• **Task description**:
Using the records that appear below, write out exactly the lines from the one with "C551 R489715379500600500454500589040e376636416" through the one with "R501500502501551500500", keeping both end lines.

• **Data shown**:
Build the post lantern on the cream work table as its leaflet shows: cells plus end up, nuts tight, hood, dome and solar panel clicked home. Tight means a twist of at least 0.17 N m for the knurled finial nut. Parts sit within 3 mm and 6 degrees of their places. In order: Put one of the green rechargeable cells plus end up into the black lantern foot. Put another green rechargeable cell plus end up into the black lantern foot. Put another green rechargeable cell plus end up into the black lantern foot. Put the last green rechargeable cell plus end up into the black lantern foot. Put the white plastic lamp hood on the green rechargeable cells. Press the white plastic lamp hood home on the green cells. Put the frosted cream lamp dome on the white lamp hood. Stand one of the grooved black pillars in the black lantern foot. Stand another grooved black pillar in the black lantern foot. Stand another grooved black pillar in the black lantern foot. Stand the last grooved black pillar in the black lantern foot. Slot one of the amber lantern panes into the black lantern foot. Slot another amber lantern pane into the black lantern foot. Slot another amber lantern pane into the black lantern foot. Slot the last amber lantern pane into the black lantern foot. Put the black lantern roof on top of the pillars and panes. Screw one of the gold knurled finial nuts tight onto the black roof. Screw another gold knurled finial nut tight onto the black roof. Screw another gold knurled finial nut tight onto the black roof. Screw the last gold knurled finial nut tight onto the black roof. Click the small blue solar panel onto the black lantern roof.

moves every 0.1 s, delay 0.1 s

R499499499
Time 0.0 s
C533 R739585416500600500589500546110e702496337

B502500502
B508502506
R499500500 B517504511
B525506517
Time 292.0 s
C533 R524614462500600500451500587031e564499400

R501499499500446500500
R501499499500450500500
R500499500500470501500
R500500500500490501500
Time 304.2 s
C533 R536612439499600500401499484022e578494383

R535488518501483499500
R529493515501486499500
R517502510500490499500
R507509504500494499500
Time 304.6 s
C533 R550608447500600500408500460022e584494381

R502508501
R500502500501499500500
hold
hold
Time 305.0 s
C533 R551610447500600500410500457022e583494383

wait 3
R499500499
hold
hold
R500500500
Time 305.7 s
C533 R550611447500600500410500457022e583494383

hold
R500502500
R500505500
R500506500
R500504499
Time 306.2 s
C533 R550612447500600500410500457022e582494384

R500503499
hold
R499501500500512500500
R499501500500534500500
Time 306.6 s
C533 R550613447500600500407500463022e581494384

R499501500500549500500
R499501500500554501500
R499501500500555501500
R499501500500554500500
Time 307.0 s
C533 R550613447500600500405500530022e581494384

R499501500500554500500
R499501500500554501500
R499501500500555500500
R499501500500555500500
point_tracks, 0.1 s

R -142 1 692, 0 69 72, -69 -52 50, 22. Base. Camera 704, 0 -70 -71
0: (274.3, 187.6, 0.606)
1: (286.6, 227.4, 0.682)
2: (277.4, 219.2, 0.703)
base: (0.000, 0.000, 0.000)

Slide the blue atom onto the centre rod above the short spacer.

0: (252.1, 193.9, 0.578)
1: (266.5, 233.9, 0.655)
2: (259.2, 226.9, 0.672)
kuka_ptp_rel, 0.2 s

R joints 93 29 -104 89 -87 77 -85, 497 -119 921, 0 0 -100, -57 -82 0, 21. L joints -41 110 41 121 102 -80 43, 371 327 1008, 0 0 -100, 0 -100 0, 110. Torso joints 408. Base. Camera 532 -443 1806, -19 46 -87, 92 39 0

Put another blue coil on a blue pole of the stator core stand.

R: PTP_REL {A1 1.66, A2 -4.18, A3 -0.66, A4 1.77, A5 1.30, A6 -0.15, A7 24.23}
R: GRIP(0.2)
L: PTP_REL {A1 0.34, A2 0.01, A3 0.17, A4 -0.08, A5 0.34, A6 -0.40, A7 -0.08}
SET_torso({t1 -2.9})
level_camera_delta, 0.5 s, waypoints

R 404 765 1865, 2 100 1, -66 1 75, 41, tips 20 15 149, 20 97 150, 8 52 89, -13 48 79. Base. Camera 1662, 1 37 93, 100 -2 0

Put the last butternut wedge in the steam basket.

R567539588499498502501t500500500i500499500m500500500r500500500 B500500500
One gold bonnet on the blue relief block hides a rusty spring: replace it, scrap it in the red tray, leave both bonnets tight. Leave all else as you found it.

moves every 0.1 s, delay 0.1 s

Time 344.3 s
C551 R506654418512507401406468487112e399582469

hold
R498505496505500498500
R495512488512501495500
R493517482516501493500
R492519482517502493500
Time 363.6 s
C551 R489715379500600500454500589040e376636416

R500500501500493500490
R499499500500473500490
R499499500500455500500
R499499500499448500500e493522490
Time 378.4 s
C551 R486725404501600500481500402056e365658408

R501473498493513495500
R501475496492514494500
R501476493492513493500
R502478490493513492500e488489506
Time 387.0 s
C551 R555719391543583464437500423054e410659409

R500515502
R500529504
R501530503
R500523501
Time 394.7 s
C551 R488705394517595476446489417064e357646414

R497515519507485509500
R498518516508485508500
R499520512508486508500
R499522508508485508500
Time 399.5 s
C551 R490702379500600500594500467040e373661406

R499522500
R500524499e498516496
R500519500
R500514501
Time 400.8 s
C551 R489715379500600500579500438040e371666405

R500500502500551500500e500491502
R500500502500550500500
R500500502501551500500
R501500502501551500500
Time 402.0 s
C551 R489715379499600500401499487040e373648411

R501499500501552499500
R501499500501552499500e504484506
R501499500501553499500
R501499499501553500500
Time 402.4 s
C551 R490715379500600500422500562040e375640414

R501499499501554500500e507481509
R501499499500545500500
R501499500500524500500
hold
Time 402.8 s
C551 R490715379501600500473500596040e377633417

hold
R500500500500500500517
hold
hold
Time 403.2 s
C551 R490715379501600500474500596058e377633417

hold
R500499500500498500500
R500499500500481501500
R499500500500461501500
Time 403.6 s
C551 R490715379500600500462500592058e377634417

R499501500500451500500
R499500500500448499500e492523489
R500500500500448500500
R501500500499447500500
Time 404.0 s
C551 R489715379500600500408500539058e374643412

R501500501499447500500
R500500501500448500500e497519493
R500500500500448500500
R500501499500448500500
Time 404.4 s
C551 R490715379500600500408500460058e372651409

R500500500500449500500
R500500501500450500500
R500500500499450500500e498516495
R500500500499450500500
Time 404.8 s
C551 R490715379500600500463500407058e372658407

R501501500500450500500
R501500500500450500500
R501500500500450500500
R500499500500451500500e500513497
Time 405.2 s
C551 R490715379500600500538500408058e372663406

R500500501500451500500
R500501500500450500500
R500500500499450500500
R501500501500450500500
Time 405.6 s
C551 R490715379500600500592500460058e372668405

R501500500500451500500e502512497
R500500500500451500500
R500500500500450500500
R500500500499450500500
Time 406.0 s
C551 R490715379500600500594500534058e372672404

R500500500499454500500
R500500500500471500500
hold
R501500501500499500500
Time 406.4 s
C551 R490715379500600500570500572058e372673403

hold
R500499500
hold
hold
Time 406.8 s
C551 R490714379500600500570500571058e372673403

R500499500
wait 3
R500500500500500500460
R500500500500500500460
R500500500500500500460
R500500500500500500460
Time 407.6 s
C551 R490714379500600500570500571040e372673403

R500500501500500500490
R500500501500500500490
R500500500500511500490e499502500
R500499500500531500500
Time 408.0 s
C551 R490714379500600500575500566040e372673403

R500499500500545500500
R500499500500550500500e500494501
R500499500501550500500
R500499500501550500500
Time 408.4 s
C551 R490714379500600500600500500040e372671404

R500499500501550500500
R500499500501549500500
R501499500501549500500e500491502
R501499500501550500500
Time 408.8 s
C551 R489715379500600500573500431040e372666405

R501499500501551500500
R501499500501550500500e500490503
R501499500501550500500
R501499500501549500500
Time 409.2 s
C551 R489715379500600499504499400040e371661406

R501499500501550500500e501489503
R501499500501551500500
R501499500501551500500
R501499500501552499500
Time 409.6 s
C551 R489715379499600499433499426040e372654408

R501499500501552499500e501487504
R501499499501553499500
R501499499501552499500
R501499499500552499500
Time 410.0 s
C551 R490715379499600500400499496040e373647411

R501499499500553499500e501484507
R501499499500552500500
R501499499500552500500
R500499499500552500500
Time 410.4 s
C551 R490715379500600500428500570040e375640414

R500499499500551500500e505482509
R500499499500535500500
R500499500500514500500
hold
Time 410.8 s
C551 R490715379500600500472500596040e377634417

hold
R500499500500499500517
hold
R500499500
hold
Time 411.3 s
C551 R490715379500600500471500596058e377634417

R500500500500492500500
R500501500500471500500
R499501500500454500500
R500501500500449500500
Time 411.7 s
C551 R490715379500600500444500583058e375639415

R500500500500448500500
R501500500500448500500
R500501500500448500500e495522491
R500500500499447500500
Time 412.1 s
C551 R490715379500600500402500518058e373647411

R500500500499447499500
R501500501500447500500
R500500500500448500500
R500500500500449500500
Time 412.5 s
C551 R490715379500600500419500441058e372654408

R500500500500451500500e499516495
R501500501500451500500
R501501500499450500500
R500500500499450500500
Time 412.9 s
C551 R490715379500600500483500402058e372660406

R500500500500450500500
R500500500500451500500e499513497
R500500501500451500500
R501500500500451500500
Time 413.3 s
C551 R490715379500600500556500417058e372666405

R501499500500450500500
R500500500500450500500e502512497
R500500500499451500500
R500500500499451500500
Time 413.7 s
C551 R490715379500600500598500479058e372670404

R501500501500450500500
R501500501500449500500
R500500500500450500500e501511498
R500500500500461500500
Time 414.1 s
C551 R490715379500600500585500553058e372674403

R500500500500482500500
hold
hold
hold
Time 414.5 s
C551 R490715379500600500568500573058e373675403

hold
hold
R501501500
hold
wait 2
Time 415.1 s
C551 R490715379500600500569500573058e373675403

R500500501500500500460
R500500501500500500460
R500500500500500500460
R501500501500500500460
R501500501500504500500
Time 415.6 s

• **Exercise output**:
C551 R489715379500600500454500589040e376636416

R500500501500493500490
R499499500500473500490
R499499500500455500500
R499499500499448500500e493522490
Time 378.4 s
C551 R486725404501600500481500402056e365658408

R501473498493513495500
R501475496492514494500
R501476493492513493500
R502478490493513492500e488489506
Time 387.0 s
C551 R555719391543583464437500423054e410659409

R500515502
R500529504
R501530503
R500523501
Time 394.7 s
C551 R488705394517595476446489417064e357646414

R497515519507485509500
R498518516508485508500
R499520512508486508500
R499522508508485508500
Time 399.5 s
C551 R490702379500600500594500467040e373661406

R499522500
R500524499e498516496
R500519500
R500514501
Time 400.8 s
C551 R489715379500600500579500438040e371666405

R500500502500551500500e500491502
R500500502500550500500
R500500502501551500500
R501500502501551500500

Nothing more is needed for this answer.